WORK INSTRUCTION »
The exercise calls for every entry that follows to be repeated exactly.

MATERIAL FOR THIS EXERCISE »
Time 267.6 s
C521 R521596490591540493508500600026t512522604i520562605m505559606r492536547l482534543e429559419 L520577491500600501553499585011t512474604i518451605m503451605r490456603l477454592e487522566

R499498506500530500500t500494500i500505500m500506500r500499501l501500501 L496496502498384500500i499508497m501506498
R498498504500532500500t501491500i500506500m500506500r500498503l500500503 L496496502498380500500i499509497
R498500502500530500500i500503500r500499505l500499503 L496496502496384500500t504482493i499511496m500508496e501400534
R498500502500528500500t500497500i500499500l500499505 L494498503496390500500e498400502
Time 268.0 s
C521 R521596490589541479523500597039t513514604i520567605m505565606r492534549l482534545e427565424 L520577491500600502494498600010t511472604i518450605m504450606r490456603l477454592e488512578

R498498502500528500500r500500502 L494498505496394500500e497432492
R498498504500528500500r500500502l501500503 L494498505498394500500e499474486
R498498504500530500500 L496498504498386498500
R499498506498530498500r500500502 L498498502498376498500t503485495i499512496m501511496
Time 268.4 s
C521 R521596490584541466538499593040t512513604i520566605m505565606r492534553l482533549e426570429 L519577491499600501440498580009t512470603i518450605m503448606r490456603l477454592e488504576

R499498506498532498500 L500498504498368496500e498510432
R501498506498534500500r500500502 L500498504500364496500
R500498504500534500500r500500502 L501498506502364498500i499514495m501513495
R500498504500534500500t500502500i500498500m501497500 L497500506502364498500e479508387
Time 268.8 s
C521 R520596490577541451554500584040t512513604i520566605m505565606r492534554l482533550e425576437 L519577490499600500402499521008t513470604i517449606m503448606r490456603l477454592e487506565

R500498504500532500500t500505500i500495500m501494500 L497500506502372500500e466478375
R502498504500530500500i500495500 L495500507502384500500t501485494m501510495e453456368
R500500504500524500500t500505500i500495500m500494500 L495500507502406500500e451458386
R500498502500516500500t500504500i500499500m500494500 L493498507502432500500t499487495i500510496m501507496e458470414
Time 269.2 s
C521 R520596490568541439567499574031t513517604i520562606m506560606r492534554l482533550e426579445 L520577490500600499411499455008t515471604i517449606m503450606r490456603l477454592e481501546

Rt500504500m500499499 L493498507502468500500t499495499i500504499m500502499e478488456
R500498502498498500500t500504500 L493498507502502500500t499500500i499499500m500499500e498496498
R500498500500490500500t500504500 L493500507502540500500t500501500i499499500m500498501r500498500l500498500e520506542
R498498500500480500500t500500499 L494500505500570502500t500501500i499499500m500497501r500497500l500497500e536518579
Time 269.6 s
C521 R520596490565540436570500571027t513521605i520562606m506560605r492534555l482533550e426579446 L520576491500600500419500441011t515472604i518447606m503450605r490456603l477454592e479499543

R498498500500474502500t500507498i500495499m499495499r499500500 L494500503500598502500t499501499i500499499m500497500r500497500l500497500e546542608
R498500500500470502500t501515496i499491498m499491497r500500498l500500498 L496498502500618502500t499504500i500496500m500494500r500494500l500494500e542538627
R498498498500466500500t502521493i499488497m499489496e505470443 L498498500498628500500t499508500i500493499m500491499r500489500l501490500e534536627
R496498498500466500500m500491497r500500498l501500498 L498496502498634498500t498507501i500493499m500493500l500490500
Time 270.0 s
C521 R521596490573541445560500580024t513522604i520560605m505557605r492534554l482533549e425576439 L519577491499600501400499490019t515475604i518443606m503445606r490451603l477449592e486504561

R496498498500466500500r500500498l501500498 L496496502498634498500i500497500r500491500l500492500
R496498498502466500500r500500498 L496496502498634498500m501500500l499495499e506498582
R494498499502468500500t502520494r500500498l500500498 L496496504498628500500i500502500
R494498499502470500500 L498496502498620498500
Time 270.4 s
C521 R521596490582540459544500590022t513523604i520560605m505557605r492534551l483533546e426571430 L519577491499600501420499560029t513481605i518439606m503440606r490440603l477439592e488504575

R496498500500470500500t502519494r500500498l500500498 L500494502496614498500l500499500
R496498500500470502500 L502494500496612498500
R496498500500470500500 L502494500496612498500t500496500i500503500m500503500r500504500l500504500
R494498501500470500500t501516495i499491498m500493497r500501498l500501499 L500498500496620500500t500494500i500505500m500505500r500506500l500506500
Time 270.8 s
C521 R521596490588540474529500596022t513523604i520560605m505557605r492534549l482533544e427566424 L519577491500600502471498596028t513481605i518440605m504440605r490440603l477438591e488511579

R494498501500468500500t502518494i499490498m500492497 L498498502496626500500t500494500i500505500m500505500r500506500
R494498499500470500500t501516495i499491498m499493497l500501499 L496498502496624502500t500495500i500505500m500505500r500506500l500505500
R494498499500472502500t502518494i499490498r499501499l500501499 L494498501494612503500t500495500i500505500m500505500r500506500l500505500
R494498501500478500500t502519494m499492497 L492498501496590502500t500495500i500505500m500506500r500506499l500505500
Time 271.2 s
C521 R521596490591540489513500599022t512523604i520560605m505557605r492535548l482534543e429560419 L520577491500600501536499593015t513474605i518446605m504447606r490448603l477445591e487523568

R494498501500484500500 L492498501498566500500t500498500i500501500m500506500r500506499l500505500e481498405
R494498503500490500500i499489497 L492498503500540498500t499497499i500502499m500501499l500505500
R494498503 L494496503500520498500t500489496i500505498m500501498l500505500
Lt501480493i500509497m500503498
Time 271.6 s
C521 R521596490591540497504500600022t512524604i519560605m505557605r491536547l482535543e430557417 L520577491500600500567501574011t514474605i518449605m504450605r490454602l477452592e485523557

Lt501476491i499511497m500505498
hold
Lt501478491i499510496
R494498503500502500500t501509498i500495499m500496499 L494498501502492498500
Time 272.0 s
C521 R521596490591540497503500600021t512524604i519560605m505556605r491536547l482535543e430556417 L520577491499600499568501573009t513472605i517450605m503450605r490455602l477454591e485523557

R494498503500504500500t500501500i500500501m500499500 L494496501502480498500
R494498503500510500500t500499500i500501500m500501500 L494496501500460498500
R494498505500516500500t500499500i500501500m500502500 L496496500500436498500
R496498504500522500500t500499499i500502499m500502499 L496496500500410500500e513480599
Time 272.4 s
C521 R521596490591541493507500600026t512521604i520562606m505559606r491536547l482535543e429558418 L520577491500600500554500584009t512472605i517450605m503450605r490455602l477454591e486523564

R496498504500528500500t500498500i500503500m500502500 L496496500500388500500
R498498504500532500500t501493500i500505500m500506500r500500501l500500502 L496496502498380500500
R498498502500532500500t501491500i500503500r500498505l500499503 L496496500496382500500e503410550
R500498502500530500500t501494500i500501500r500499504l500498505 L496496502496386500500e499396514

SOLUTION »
Time 267.6 s
C521 R521596490591540493508500600026t512522604i520562605m505559606r492536547l482534543e429559419 L520577491500600501553499585011t512474604i518451605m503451605r490456603l477454592e487522566

R499498506500530500500t500494500i500505500m500506500r500499501l501500501 L496496502498384500500i499508497m501506498
R498498504500532500500t501491500i500506500m500506500r500498503l500500503 L496496502498380500500i499509497
R498500502500530500500i500503500r500499505l500499503 L496496502496384500500t504482493i499511496m500508496e501400534
R498500502500528500500t500497500i500499500l500499505 L494498503496390500500e498400502
Time 268.0 s
C521 R521596490589541479523500597039t513514604i520567605m505565606r492534549l482534545e427565424 L520577491500600502494498600010t511472604i518450605m504450606r490456603l477454592e488512578

R498498502500528500500r500500502 L494498505496394500500e497432492
R498498504500528500500r500500502l501500503 L494498505498394500500e499474486
R498498504500530500500 L496498504498386498500
R499498506498530498500r500500502 L498498502498376498500t503485495i499512496m501511496
Time 268.4 s
C521 R521596490584541466538499593040t512513604i520566605m505565606r492534553l482533549e426570429 L519577491499600501440498580009t512470603i518450605m503448606r490456603l477454592e488504576

R499498506498532498500 L500498504498368496500e498510432
R501498506498534500500r500500502 L500498504500364496500
R500498504500534500500r500500502 L501498506502364498500i499514495m501513495
R500498504500534500500t500502500i500498500m501497500 L497500506502364498500e479508387
Time 268.8 s
C521 R520596490577541451554500584040t512513604i520566605m505565606r492534554l482533550e425576437 L519577490499600500402499521008t513470604i517449606m503448606r490456603l477454592e487506565

R500498504500532500500t500505500i500495500m501494500 L497500506502372500500e466478375
R502498504500530500500i500495500 L495500507502384500500t501485494m501510495e453456368
R500500504500524500500t500505500i500495500m500494500 L495500507502406500500e451458386
R500498502500516500500t500504500i500499500m500494500 L493498507502432500500t499487495i500510496m501507496e458470414
Time 269.2 s
C521 R520596490568541439567499574031t513517604i520562606m506560606r492534554l482533550e426579445 L520577490500600499411499455008t515471604i517449606m503450606r490456603l477454592e481501546

Rt500504500m500499499 L493498507502468500500t499495499i500504499m500502499e478488456
R500498502498498500500t500504500 L493498507502502500500t499500500i499499500m500499500e498496498
R500498500500490500500t500504500 L493500507502540500500t500501500i499499500m500498501r500498500l500498500e520506542
R498498500500480500500t500500499 L494500505500570502500t500501500i499499500m500497501r500497500l500497500e536518579
Time 269.6 s
C521 R520596490565540436570500571027t513521605i520562606m506560605r492534555l482533550e426579446 L520576491500600500419500441011t515472604i518447606m503450605r490456603l477454592e479499543

R498498500500474502500t500507498i500495499m499495499r499500500 L494500503500598502500t499501499i500499499m500497500r500497500l500497500e546542608
R498500500500470502500t501515496i499491498m499491497r500500498l500500498 L496498502500618502500t499504500i500496500m500494500r500494500l500494500e542538627
R498498498500466500500t502521493i499488497m499489496e505470443 L498498500498628500500t499508500i500493499m500491499r500489500l501490500e534536627
R496498498500466500500m500491497r500500498l501500498 L498496502498634498500t498507501i500493499m500493500l500490500
Time 270.0 s
C521 R521596490573541445560500580024t513522604i520560605m505557605r492534554l482533549e425576439 L519577491499600501400499490019t515475604i518443606m503445606r490451603l477449592e486504561

R496498498500466500500r500500498l501500498 L496496502498634498500i500497500r500491500l500492500
R496498498502466500500r500500498 L496496502498634498500m501500500l499495499e506498582
R494498499502468500500t502520494r500500498l500500498 L496496504498628500500i500502500
R494498499502470500500 L498496502498620498500
Time 270.4 s
C521 R521596490582540459544500590022t513523604i520560605m505557605r492534551l483533546e426571430 L519577491499600501420499560029t513481605i518439606m503440606r490440603l477439592e488504575

R496498500500470500500t502519494r500500498l500500498 L500494502496614498500l500499500
R496498500500470502500 L502494500496612498500
R496498500500470500500 L502494500496612498500t500496500i500503500m500503500r500504500l500504500
R494498501500470500500t501516495i499491498m500493497r500501498l500501499 L500498500496620500500t500494500i500505500m500505500r500506500l500506500
Time 270.8 s
C521 R521596490588540474529500596022t513523604i520560605m505557605r492534549l482533544e427566424 L519577491500600502471498596028t513481605i518440605m504440605r490440603l477438591e488511579

R494498501500468500500t502518494i499490498m500492497 L498498502496626500500t500494500i500505500m500505500r500506500
R494498499500470500500t501516495i499491498m499493497l500501499 L496498502496624502500t500495500i500505500m500505500r500506500l500505500
R494498499500472502500t502518494i499490498r499501499l500501499 L494498501494612503500t500495500i500505500m500505500r500506500l500505500
R494498501500478500500t502519494m499492497 L492498501496590502500t500495500i500505500m500506500r500506499l500505500
Time 271.2 s
C521 R521596490591540489513500599022t512523604i520560605m505557605r492535548l482534543e429560419 L520577491500600501536499593015t513474605i518446605m504447606r490448603l477445591e487523568

R494498501500484500500 L492498501498566500500t500498500i500501500m500506500r500506499l500505500e481498405
R494498503500490500500i499489497 L492498503500540498500t499497499i500502499m500501499l500505500
R494498503 L494496503500520498500t500489496i500505498m500501498l500505500
Lt501480493i500509497m500503498
Time 271.6 s
C521 R521596490591540497504500600022t512524604i519560605m505557605r491536547l482535543e430557417 L520577491500600500567501574011t514474605i518449605m504450605r490454602l477452592e485523557

Lt501476491i499511497m500505498
hold
Lt501478491i499510496
R494498503500502500500t501509498i500495499m500496499 L494498501502492498500
Time 272.0 s
C521 R521596490591540497503500600021t512524604i519560605m505556605r491536547l482535543e430556417 L520577491499600499568501573009t513472605i517450605m503450605r490455602l477454591e485523557

R494498503500504500500t500501500i500500501m500499500 L494496501502480498500
R494498503500510500500t500499500i500501500m500501500 L494496501500460498500
R494498505500516500500t500499500i500501500m500502500 L496496500500436498500
R496498504500522500500t500499499i500502499m500502499 L496496500500410500500e513480599
Time 272.4 s
C521 R521596490591541493507500600026t512521604i520562606m505559606r491536547l482535543e429558418 L520577491500600500554500584009t512472605i517450605m503450605r490455602l477454591e486523564

R496498504500528500500t500498500i500503500m500502500 L496496500500388500500
R498498504500532500500t501493500i500505500m500506500r500500501l500500502 L496496502498380500500
R498498502500532500500t501491500i500503500r500498505l500499503 L496496500496382500500e503410550
R500498502500530500500t501494500i500501500r500499504l500498505 L496496502496386500500e499396514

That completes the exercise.